24 Vom eisernen Geschoß wird er durchbohrt; ihn trifft der eherne Bogen.
Hij zij gevloden van de ijzeren wapenen, de stalen boog zal hem doorschieten.
25 Hinein dringt es und kommt heraus aus seinem Rücken. Ein Strahl von Galle fährt heraus; ein Schrecken lagert sich auf ihn.
Men zal het zwaard uittrekken, het zal uit het lijf uitgaan, en glinsterende uit zijn gal voortkomen; verschrikkingen zullen over hem zijn.
26 Den Seinigen, die er geborgen glaubt, ist alles Unheil aufgespart. Sie frißt ein Feuer, das von selber brennt. Wer noch in seinem Zelte übrig ist, dem geht es schlimm.
Alle duisternis zal verborgen zijn in zijn schuilplaatsen; een vuur, dat niet opgeblazen is, zal hem verteren; den overigen in zijn tent zal het kwalijk gaan.

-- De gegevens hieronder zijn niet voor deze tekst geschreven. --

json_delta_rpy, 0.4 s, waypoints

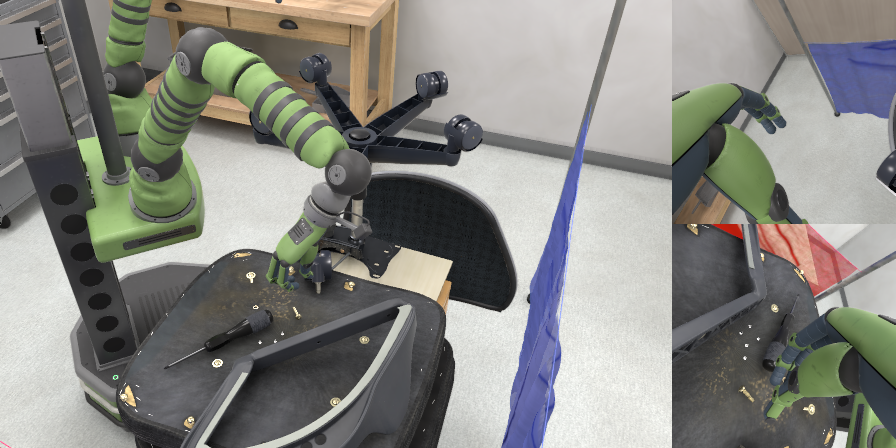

27 Die Himmel offenbaren seine Schuld; die Erde selbst erhebt sich wider ihn.
De hemel zal zijn ongerechtigheid openbaren, en de aarde zal zich tegen hem opmaken.
28 Hinschwinden seines Hauses Einkünfte und Ausgaben an seinem Zornestag.
De inkomste van zijn huis zal weggevoerd worden; het zal al henenvloeien in den dag Zijns toorns.
29 Das ist des Frevlers Los vor Gott, des Widerspenstigen Geschick vom Höchsten."
Dit is het deel des goddelozen mensen van God, en de erve zijner redenen van God.